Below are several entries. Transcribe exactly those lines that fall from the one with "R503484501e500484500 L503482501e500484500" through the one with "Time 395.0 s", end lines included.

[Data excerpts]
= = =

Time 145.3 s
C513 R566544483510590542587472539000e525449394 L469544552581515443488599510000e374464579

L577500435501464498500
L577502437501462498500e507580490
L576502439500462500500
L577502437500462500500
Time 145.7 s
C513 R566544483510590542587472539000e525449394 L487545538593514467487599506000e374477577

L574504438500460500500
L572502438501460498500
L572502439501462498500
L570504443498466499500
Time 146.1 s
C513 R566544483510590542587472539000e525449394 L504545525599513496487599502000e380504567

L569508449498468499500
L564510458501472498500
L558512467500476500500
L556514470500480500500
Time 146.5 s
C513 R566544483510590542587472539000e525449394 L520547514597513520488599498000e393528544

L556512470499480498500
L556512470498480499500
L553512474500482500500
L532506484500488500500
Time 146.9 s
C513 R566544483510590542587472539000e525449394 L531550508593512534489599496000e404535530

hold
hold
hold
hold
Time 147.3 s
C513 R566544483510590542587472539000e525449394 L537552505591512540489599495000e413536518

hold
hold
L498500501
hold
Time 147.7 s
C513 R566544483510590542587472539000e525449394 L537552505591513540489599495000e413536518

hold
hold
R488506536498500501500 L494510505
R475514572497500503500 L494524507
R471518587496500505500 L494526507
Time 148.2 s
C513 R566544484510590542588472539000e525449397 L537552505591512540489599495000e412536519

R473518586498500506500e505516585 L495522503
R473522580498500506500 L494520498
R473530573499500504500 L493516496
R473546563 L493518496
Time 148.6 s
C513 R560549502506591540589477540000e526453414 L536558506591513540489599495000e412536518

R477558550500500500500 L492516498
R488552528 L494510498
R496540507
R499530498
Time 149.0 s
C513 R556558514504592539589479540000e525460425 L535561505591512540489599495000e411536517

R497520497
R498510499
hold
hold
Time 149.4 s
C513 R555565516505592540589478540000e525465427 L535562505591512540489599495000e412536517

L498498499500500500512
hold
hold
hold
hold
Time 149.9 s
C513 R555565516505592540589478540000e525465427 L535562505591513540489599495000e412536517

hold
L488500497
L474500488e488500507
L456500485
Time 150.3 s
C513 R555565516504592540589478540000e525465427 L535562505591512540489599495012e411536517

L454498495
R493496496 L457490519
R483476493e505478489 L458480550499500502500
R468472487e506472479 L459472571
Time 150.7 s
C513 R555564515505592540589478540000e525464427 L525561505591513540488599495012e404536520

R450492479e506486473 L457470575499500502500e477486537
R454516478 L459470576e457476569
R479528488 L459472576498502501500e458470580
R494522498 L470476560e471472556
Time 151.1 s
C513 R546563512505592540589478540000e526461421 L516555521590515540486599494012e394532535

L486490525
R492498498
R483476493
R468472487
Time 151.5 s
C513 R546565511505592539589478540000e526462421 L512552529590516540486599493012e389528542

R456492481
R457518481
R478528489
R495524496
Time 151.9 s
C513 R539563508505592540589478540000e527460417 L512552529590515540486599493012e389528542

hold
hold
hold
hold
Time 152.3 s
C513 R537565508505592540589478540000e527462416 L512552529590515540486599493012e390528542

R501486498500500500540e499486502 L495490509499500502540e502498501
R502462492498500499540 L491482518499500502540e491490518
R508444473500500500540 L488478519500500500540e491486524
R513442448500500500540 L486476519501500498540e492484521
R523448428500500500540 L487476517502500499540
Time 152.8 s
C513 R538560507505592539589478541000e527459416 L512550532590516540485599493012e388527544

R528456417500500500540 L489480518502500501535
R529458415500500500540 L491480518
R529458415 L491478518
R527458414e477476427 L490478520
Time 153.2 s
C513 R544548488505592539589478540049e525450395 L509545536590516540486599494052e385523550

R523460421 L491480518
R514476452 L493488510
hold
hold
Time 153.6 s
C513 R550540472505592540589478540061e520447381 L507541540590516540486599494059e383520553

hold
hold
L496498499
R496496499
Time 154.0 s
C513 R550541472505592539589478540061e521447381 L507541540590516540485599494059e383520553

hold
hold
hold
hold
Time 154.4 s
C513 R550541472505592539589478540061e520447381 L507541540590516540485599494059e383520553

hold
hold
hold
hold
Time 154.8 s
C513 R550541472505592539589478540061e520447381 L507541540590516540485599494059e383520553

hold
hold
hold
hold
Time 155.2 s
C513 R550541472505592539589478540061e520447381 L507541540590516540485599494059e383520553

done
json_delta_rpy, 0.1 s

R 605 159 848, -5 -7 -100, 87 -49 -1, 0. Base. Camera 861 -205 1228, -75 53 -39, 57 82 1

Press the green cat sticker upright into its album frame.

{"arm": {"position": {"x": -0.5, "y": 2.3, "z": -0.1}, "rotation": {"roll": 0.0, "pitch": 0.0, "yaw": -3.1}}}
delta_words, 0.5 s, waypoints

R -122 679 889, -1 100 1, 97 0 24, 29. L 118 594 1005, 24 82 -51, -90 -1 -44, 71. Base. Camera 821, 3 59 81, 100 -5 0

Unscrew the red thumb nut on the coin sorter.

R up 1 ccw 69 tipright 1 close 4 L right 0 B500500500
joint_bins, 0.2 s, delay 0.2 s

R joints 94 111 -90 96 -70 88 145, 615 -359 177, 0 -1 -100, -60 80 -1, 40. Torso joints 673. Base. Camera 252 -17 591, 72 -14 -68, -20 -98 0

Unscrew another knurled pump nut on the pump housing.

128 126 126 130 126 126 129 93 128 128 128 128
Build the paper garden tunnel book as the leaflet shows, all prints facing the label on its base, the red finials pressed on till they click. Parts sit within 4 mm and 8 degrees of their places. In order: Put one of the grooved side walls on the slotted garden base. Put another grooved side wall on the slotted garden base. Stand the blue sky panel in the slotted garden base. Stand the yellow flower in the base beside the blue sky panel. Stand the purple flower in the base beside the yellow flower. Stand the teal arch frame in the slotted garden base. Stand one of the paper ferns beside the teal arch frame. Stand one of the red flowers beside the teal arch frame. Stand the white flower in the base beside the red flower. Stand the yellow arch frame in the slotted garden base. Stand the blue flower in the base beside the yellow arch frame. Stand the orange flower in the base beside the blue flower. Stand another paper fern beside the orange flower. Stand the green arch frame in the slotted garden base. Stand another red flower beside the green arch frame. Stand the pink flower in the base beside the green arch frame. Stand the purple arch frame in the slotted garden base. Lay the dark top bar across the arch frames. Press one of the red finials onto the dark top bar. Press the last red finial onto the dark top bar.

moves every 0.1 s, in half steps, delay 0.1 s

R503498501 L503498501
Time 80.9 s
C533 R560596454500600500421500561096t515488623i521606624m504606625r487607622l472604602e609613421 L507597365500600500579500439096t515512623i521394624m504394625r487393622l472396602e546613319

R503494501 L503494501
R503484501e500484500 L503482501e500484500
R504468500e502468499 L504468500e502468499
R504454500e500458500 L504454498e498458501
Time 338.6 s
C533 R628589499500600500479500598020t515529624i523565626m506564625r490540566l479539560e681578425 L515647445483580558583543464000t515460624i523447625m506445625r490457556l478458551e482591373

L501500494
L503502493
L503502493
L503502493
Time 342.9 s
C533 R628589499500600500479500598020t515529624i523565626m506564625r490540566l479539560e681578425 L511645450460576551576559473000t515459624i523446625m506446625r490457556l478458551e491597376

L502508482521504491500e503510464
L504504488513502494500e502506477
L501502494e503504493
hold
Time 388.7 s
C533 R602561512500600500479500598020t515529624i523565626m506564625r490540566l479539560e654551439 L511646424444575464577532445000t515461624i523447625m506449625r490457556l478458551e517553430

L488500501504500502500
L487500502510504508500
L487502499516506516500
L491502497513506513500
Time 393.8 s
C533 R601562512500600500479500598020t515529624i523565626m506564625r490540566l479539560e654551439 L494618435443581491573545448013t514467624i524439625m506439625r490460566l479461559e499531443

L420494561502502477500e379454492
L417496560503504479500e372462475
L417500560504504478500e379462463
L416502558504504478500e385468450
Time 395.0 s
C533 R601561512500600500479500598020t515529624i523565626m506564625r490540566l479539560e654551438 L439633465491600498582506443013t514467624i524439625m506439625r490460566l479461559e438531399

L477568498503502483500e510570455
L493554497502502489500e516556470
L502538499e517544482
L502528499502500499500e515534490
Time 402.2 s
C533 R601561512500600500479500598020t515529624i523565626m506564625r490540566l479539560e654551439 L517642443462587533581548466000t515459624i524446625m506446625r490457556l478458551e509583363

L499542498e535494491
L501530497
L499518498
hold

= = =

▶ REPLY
R503484501e500484500 L503482501e500484500
R504468500e502468499 L504468500e502468499
R504454500e500458500 L504454498e498458501
Time 338.6 s
C533 R628589499500600500479500598020t515529624i523565626m506564625r490540566l479539560e681578425 L515647445483580558583543464000t515460624i523447625m506445625r490457556l478458551e482591373

L501500494
L503502493
L503502493
L503502493
Time 342.9 s
C533 R628589499500600500479500598020t515529624i523565626m506564625r490540566l479539560e681578425 L511645450460576551576559473000t515459624i523446625m506446625r490457556l478458551e491597376

L502508482521504491500e503510464
L504504488513502494500e502506477
L501502494e503504493
hold
Time 388.7 s
C533 R602561512500600500479500598020t515529624i523565626m506564625r490540566l479539560e654551439 L511646424444575464577532445000t515461624i523447625m506449625r490457556l478458551e517553430

L488500501504500502500
L487500502510504508500
L487502499516506516500
L491502497513506513500
Time 393.8 s
C533 R601562512500600500479500598020t515529624i523565626m506564625r490540566l479539560e654551439 L494618435443581491573545448013t514467624i524439625m506439625r490460566l479461559e499531443

L420494561502502477500e379454492
L417496560503504479500e372462475
L417500560504504478500e379462463
L416502558504504478500e385468450
Time 395.0 s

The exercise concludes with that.